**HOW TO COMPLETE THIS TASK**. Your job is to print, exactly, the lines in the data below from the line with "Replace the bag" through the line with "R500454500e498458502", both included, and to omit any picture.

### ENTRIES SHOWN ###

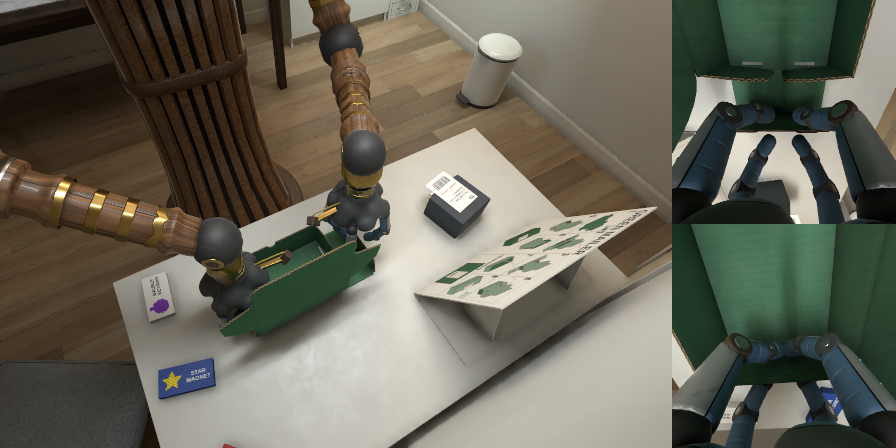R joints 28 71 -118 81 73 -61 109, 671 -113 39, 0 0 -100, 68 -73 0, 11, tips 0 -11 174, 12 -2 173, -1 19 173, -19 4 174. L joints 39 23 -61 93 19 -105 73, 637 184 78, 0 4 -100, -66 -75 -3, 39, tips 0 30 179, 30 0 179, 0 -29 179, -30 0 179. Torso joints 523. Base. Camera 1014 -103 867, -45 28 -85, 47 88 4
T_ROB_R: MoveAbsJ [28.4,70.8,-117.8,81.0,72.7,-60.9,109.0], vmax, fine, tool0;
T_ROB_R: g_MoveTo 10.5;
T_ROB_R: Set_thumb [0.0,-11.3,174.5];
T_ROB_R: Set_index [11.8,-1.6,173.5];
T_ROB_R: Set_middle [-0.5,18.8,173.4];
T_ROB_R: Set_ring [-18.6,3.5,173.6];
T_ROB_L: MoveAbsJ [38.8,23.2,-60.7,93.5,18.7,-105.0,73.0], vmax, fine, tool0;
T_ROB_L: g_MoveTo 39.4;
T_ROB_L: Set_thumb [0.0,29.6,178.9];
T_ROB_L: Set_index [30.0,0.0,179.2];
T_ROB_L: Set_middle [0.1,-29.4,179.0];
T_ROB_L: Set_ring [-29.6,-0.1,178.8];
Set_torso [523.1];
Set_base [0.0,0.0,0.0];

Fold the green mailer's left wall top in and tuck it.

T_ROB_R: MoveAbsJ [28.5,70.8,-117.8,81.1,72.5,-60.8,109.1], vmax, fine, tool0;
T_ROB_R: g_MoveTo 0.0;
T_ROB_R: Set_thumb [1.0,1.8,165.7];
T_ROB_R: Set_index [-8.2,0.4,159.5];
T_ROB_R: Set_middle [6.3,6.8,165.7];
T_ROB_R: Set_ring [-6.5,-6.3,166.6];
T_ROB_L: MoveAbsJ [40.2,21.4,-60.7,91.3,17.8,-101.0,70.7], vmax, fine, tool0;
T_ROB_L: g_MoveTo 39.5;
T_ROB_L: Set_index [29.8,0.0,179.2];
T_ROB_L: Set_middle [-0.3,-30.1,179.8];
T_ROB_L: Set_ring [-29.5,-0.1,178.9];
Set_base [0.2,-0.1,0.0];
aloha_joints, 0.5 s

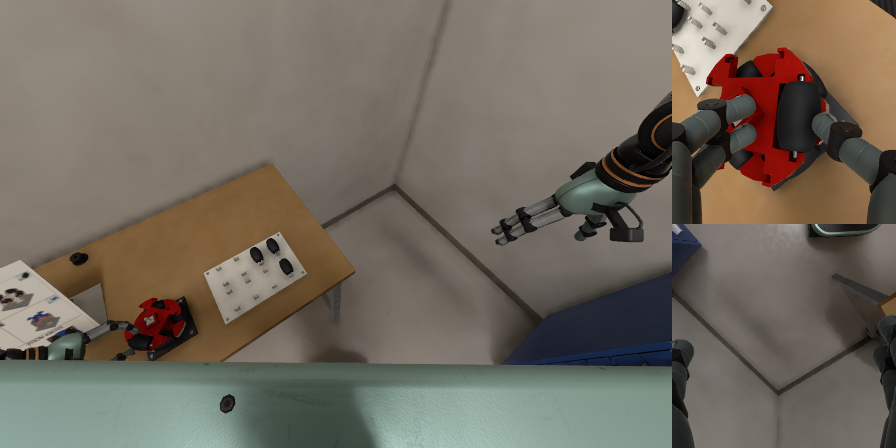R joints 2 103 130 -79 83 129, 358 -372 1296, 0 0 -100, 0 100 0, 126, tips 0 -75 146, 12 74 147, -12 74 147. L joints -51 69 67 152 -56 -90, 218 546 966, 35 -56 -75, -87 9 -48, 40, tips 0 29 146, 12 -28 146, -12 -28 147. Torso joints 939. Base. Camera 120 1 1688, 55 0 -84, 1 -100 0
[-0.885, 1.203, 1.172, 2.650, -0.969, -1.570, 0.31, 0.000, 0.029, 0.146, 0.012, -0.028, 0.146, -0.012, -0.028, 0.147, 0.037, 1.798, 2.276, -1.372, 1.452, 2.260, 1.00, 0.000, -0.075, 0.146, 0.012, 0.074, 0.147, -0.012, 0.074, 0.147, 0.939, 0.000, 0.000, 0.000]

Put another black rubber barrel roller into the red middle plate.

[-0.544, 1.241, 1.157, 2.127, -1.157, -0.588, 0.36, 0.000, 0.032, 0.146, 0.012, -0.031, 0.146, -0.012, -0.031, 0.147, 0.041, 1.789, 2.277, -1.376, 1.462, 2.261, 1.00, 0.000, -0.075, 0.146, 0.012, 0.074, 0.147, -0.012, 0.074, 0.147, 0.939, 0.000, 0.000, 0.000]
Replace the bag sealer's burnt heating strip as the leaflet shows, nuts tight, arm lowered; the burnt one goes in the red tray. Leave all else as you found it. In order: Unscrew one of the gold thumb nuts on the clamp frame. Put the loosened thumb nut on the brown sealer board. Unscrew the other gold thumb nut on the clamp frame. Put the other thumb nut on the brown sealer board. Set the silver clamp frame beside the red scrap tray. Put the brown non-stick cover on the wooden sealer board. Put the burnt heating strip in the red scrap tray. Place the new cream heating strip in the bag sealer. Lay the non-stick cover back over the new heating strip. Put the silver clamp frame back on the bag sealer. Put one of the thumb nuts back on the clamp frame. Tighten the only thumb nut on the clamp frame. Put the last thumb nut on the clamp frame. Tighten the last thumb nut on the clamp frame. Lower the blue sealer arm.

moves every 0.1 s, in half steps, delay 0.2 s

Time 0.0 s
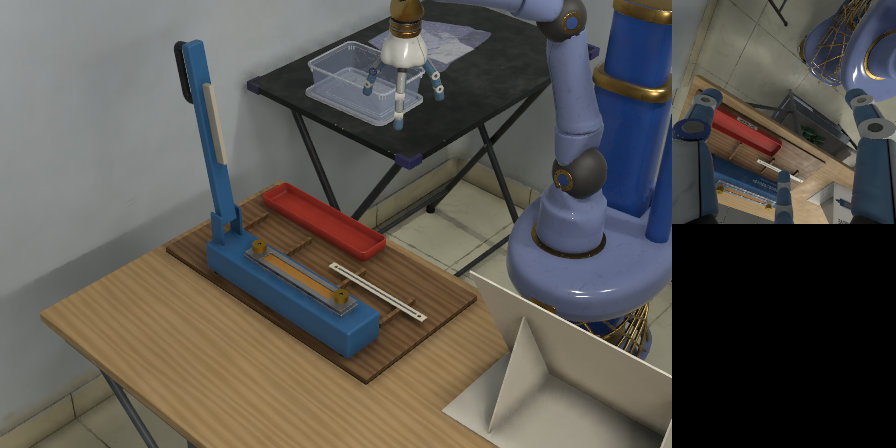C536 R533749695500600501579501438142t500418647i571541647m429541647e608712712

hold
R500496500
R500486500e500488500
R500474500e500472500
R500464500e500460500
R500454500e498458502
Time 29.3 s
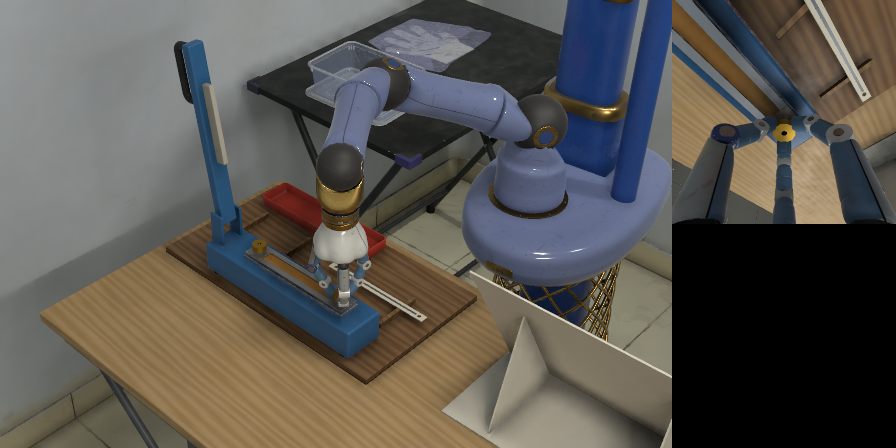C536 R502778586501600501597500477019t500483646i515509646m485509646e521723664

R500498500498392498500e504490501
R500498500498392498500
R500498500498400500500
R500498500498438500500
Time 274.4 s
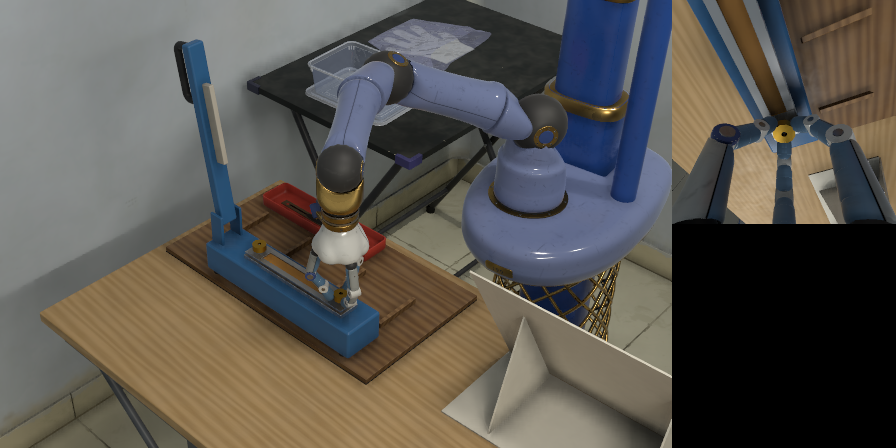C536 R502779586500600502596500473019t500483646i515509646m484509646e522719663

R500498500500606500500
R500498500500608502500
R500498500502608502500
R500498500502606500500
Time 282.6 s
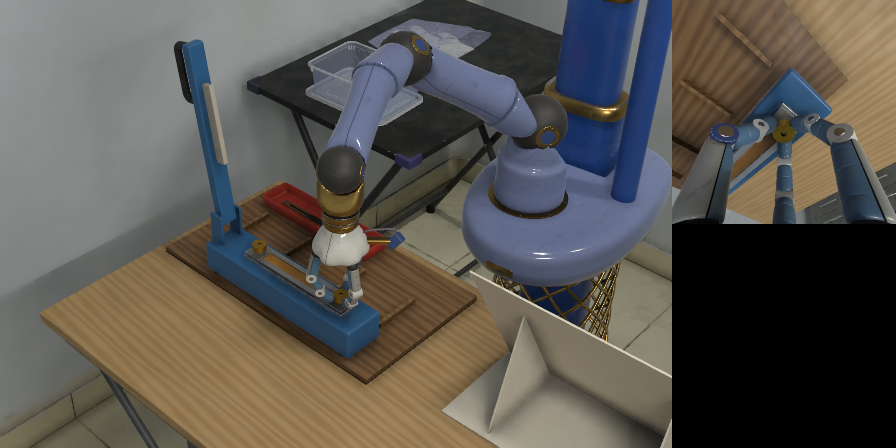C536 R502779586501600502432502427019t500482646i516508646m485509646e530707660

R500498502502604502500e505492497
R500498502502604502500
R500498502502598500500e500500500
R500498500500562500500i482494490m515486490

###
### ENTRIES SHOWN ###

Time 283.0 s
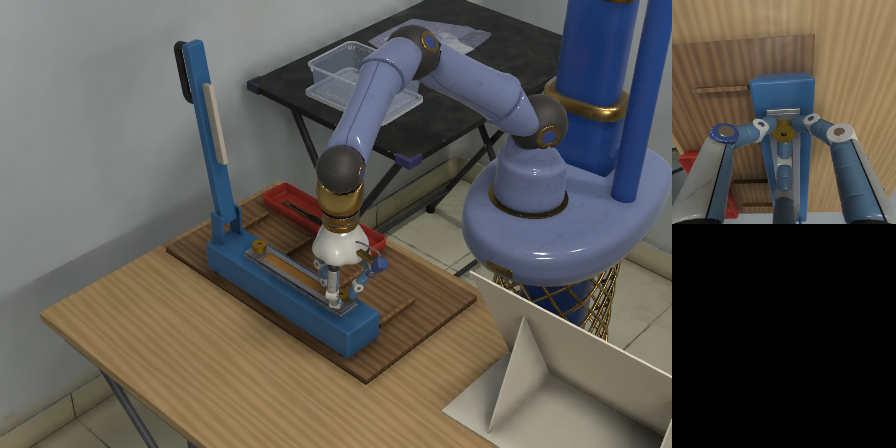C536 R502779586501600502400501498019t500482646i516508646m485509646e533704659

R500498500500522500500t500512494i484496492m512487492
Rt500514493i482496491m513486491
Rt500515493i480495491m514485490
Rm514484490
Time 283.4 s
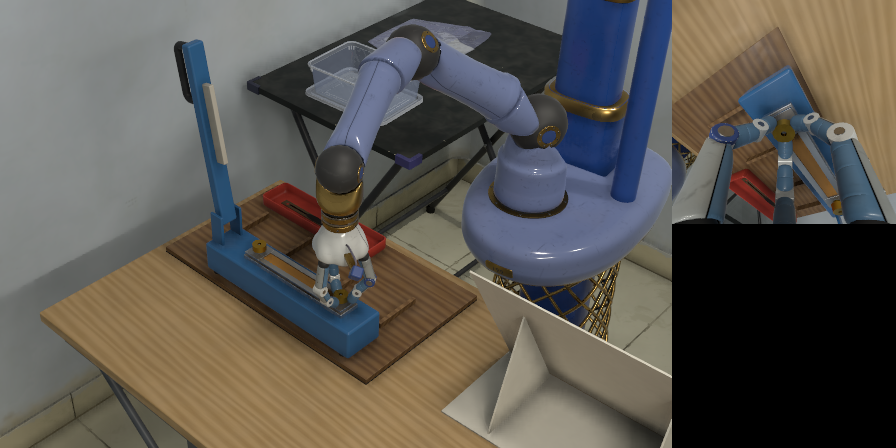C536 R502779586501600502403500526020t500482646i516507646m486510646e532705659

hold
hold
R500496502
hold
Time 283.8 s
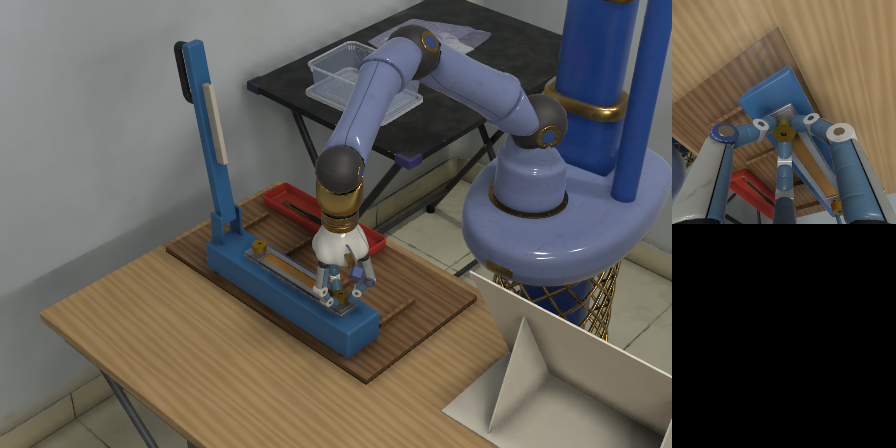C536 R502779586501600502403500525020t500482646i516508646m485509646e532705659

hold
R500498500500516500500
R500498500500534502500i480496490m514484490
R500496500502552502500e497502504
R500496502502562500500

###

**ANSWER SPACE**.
Replace the bag sealer's burnt heating strip as the leaflet shows, nuts tight, arm lowered; the burnt one goes in the red tray. Leave all else as you found it. In order: Unscrew one of the gold thumb nuts on the clamp frame. Put the loosened thumb nut on the brown sealer board. Unscrew the other gold thumb nut on the clamp frame. Put the other thumb nut on the brown sealer board. Set the silver clamp frame beside the red scrap tray. Put the brown non-stick cover on the wooden sealer board. Put the burnt heating strip in the red scrap tray. Place the new cream heating strip in the bag sealer. Lay the non-stick cover back over the new heating strip. Put the silver clamp frame back on the bag sealer. Put one of the thumb nuts back on the clamp frame. Tighten the only thumb nut on the clamp frame. Put the last thumb nut on the clamp frame. Tighten the last thumb nut on the clamp frame. Lower the blue sealer arm.

moves every 0.1 s, in half steps, delay 0.2 s

Time 0.0 s
C536 R533749695500600501579501438142t500418647i571541647m429541647e608712712

hold
R500496500
R500486500e500488500
R500474500e500472500
R500464500e500460500
R500454500e498458502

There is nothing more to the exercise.